Enfin, Nicolas Sarkozy, suivi en cela par certains de ses ministres, accorde une réelle importance à la mise en place de missions et de commissions (Balladur, Juppé, Attali, Colombani…) ou de rencontres (du type : Grenelle de l’environnement) supposées dresser un état des lieux dans un domaine précis, et préparer la réflexion pour projeter notre pays vers le futur. Le propre de ces initiatives est qu’elles relèvent du seul bon vouloir du pouvoir, qu’elles ne sont jamais destinées à perdurer, et qu’elles n’accordent aucun pouvoir décisionnel à ceux qui y participent. Tout au plus alimentent-elles la réflexion du pouvoir et nourrissent-elles le débat public. Mais il n’y a rien de comparable, par exemple, à ce qu’était le Plan, cette «ardente obligation» qui instituait et pérennisait la mise en relation de divers acteurs sociaux, patronat et syndicats notamment, et qui traçait les modalités d’un avenir possible pour notre pays. Là aussi, la logique va en sens inverse de la création, du respect ou du maintien des médiations entre le pouvoir et l’opinion, il n’est mis en place aucune structuration réelle, durable, de la préparation du futur.

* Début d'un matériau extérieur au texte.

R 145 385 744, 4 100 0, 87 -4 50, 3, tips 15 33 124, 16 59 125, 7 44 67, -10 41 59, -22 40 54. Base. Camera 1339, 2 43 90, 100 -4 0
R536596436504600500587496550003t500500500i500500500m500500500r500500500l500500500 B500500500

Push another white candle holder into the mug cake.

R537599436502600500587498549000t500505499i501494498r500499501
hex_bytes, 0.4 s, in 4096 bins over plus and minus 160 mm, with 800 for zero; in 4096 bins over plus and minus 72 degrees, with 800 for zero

Rassemblons ces remarques : la tendance actuelle est nettement à court-circuiter les instances, organisations, institutions intermédiaires entre le pouvoir présidentiel et la société, dans sa diversité, et à accorder un rôle décisif aux médias – ce qui implique aussi d’exercer sur eux sinon un contrôle direct, du moins un mélange de pressions et d’invitations à suivre heure par heure les activités du Président.

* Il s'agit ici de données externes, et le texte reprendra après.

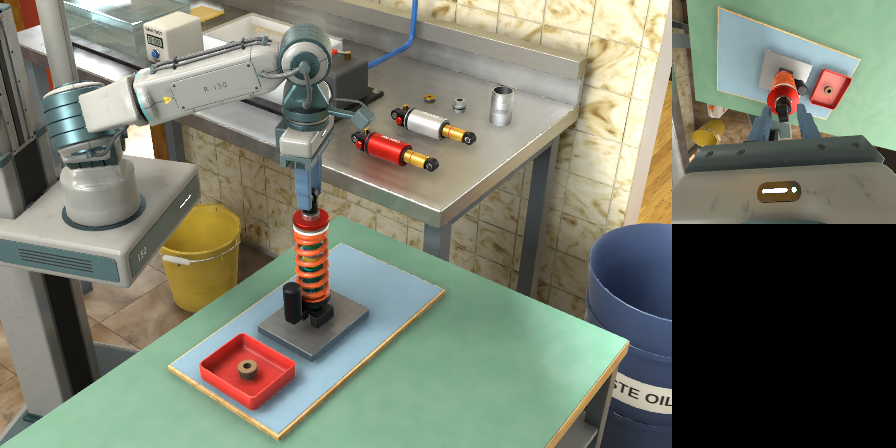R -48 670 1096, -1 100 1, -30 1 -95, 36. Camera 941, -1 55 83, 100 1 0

Tout cela donne l’image d’une assez grande nouveauté. Avant même son élection, Nicolas Sarkozy était l’objet de comparaisons plus ou moins flatteuses : avec Margaret Thatcher, qui a remporté l’épreuve de force qu’elle avait choisie d’affronter avec le syndicalisme pour imposer une politique libérale, avec Tony Blair, pour ses orientations modernisatrices et réformistes, avec Silvio Berlusconi, pour son rapport à l’argent et aux médias, avec Vladimir Poutine, pour ses tendances à concentrer le pouvoir personnel, sans parler de projections historiques vers la famille Bonaparte, qu’il s’agisse de Napoléon Ier ou de Napoléon III. En même temps, nous avons beaucoup évoqué, tout au long de la campagne présidentielle, la démocratie participative et la démocratie délibérative, pour rendre compte de la façon dont la démocratie représentative, compte tenu de ses limites, pouvait être sinon relayée, du moins renforcée. Mais il faut bien admettre qu’aucune des comparaisons proposées pour Nicolas Sarkozy n’est pleinement satisfaisante, et que l’évolution de la démocratie actuelle n’est pas réductible aux catégories qui viennent d’être rappelées.

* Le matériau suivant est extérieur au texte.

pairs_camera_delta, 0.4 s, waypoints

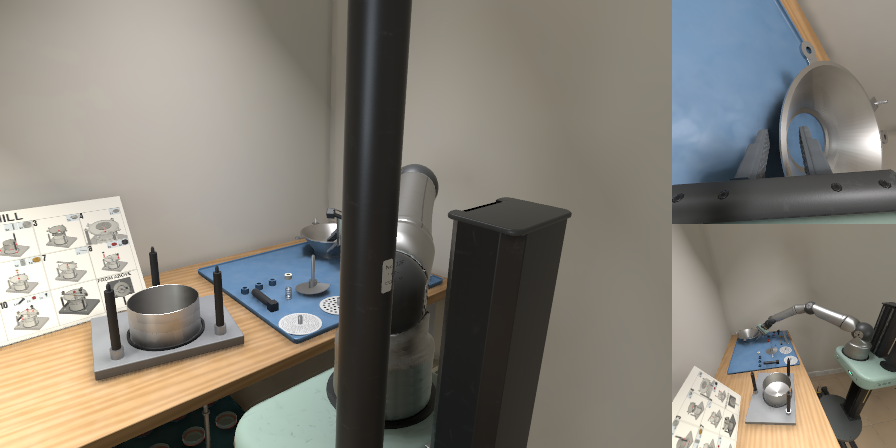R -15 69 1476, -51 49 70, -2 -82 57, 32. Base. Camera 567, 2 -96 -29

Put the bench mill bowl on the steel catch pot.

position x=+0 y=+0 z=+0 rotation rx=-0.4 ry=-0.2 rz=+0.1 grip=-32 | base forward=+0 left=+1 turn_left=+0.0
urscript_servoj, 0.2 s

Nous sommes en effet dans une phase où le pouvoir ne met pas en jeu les libertés fondamentales, mais nous pousse – et peut-être la société se laisse-t-elle elle-même pousser – vers une sorte de passivité, vers l’acceptation de fait du spectacle politique qu’il met en scène, sans répit, et en faisant fi des intermédiaires qui permettent d’ordinaire à la démocratie de fonctionner. Ce spectacle a besoin des médias pour être relayé, et ceux-ci portent bien leur nom, ils sont désormais la principale forme organisée qui assure le lien entre le Président et une société, qui, de plus en plus, en matière politique, semble devoir se passer de représentation forte, d’institutions actives, mais qui n’est guère pour autant engagée dans de vastes débats participatifs ou dans des processus massifs de réelle délibération.

Une formule d’un grand sociologue russe récemment disparu, Youri Levada, à propos de la Russie de Poutine, rend bien compte de cette situation : nous sommes entrés dans l’ère de la démocratie contemplative. Vivement que nous en sortions !

Source : Libération en date du Jeudi 22 novembre 2007. Michel Wieviorka est Directeur d’études à l’Ecole des Hautes Etudes en Sciences Sociales (EHESS), Président de l’Association internationale de sociologie.